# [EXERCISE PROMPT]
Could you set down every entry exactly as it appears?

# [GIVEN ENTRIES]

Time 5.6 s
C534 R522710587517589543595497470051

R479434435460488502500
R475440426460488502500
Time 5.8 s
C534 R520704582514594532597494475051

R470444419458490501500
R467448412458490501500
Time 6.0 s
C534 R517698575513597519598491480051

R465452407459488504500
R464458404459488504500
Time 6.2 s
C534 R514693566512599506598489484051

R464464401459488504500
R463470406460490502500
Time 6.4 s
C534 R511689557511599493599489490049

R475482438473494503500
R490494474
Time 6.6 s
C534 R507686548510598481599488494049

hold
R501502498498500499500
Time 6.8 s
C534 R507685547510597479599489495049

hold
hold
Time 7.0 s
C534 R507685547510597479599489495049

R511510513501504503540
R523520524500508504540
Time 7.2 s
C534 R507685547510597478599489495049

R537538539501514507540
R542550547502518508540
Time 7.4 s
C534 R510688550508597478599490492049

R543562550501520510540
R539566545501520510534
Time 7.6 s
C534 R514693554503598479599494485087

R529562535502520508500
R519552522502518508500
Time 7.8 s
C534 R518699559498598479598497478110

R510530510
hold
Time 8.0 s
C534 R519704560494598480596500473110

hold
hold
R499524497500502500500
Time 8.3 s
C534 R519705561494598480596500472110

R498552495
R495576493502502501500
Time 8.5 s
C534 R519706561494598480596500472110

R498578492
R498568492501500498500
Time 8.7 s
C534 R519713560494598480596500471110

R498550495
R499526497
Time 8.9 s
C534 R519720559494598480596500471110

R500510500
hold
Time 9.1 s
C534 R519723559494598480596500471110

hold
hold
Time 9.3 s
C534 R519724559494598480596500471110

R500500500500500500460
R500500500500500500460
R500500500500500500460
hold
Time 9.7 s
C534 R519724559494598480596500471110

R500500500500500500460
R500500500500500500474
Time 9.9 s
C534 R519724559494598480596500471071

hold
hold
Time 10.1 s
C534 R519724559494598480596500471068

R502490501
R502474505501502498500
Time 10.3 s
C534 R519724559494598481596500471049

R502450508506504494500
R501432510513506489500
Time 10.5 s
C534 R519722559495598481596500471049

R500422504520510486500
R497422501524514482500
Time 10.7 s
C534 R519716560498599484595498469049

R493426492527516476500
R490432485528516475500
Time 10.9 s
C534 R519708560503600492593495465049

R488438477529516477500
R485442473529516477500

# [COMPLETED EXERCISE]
Time 5.6 s
C534 R522710587517589543595497470051

R479434435460488502500
R475440426460488502500
Time 5.8 s
C534 R520704582514594532597494475051

R470444419458490501500
R467448412458490501500
Time 6.0 s
C534 R517698575513597519598491480051

R465452407459488504500
R464458404459488504500
Time 6.2 s
C534 R514693566512599506598489484051

R464464401459488504500
R463470406460490502500
Time 6.4 s
C534 R511689557511599493599489490049

R475482438473494503500
R490494474
Time 6.6 s
C534 R507686548510598481599488494049

hold
R501502498498500499500
Time 6.8 s
C534 R507685547510597479599489495049

hold
hold
Time 7.0 s
C534 R507685547510597479599489495049

R511510513501504503540
R523520524500508504540
Time 7.2 s
C534 R507685547510597478599489495049

R537538539501514507540
R542550547502518508540
Time 7.4 s
C534 R510688550508597478599490492049

R543562550501520510540
R539566545501520510534
Time 7.6 s
C534 R514693554503598479599494485087

R529562535502520508500
R519552522502518508500
Time 7.8 s
C534 R518699559498598479598497478110

R510530510
hold
Time 8.0 s
C534 R519704560494598480596500473110

hold
hold
R499524497500502500500
Time 8.3 s
C534 R519705561494598480596500472110

R498552495
R495576493502502501500
Time 8.5 s
C534 R519706561494598480596500472110

R498578492
R498568492501500498500
Time 8.7 s
C534 R519713560494598480596500471110

R498550495
R499526497
Time 8.9 s
C534 R519720559494598480596500471110

R500510500
hold
Time 9.1 s
C534 R519723559494598480596500471110

hold
hold
Time 9.3 s
C534 R519724559494598480596500471110

R500500500500500500460
R500500500500500500460
R500500500500500500460
hold
Time 9.7 s
C534 R519724559494598480596500471110

R500500500500500500460
R500500500500500500474
Time 9.9 s
C534 R519724559494598480596500471071

hold
hold
Time 10.1 s
C534 R519724559494598480596500471068

R502490501
R502474505501502498500
Time 10.3 s
C534 R519724559494598481596500471049

R502450508506504494500
R501432510513506489500
Time 10.5 s
C534 R519722559495598481596500471049

R500422504520510486500
R497422501524514482500
Time 10.7 s
C534 R519716560498599484595498469049

R493426492527516476500
R490432485528516475500
Time 10.9 s
C534 R519708560503600492593495465049

R488438477529516477500
R485442473529516477500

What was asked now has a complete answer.